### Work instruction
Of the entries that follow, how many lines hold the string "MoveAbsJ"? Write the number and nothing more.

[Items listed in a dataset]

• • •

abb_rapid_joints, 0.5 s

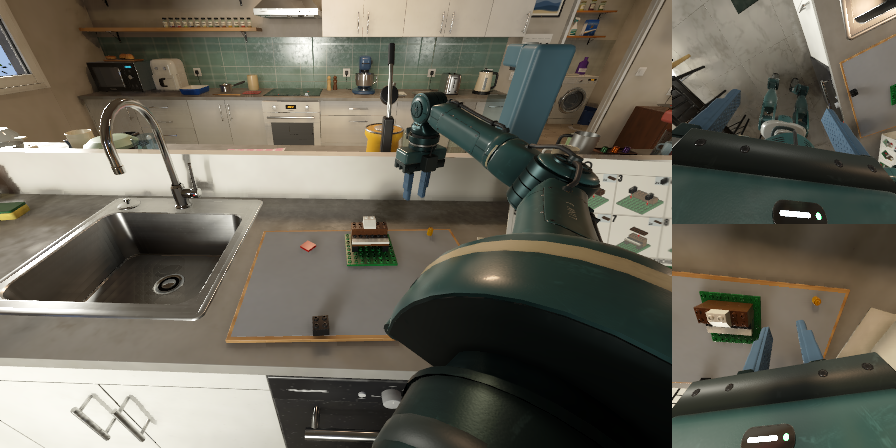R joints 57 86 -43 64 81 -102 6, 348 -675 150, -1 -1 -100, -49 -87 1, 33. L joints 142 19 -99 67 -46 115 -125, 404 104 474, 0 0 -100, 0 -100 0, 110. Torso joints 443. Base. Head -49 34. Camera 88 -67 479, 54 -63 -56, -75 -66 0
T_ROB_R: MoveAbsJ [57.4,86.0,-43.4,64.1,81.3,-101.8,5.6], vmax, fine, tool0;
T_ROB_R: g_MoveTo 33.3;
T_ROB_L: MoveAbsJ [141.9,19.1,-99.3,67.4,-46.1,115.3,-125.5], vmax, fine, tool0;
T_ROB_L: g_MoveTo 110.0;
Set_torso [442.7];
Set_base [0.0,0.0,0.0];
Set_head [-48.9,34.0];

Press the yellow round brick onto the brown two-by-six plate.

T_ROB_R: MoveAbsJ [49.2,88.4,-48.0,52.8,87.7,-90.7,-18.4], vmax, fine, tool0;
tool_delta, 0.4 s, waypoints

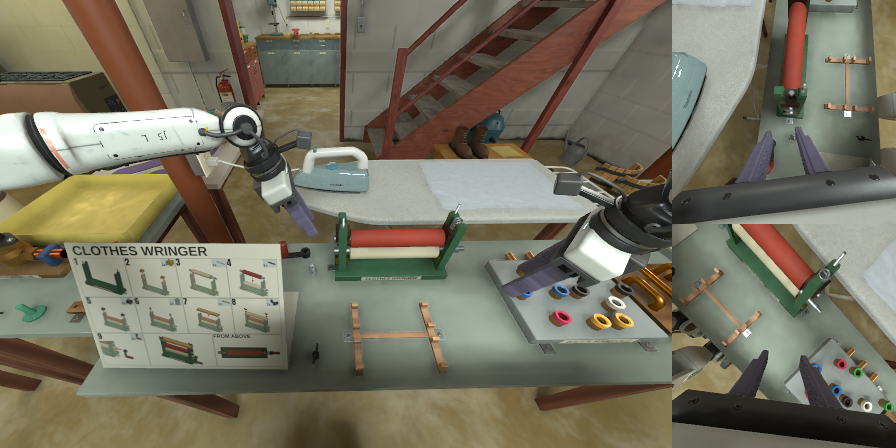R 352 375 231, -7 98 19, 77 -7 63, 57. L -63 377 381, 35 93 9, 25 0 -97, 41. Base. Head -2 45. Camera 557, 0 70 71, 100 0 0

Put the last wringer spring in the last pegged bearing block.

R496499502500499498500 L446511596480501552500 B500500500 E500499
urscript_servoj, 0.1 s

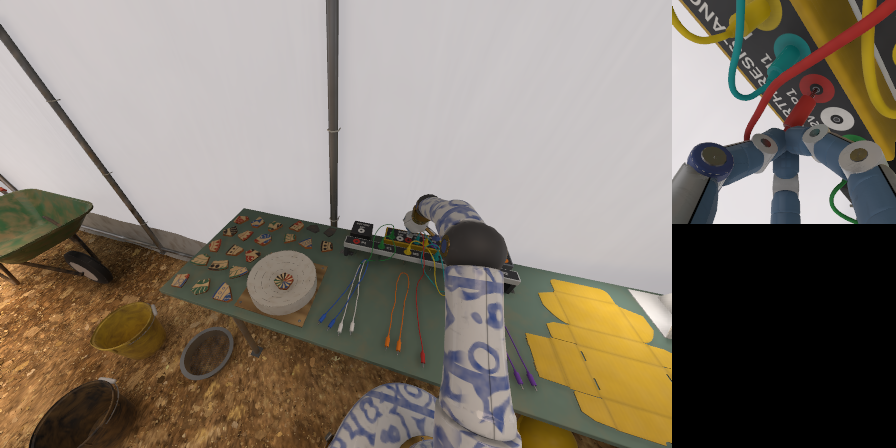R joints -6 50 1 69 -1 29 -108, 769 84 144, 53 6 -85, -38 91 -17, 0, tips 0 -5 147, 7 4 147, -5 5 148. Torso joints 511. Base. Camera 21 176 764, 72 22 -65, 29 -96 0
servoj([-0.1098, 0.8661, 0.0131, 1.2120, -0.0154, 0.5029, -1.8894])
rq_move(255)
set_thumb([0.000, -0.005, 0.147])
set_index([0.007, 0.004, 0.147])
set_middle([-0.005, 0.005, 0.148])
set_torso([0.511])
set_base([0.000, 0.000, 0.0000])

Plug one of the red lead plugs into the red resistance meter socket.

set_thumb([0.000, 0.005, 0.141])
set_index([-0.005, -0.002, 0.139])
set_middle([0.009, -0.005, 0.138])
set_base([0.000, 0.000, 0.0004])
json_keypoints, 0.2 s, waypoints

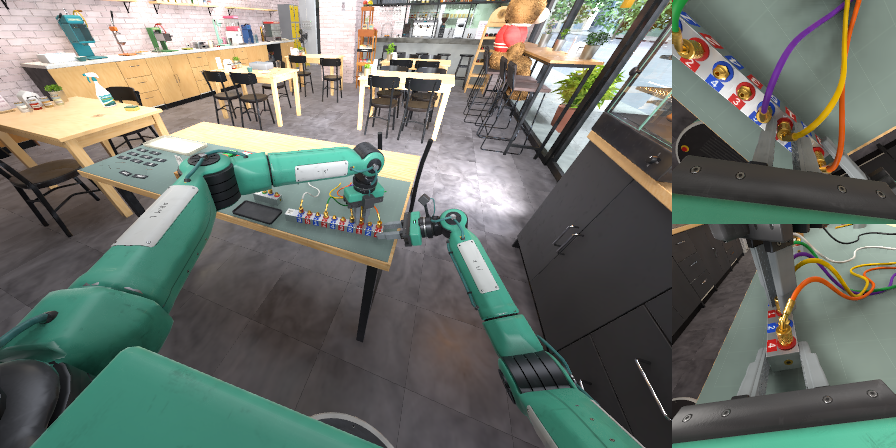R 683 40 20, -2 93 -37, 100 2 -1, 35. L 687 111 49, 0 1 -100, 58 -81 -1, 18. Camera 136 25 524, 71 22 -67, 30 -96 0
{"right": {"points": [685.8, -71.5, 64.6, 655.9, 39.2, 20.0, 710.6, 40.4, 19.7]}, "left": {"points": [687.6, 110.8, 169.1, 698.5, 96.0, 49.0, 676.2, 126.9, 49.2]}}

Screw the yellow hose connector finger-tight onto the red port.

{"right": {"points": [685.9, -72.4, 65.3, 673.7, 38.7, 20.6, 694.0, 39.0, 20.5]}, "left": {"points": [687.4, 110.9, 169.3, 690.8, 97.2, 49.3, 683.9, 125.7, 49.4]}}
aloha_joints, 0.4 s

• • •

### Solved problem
3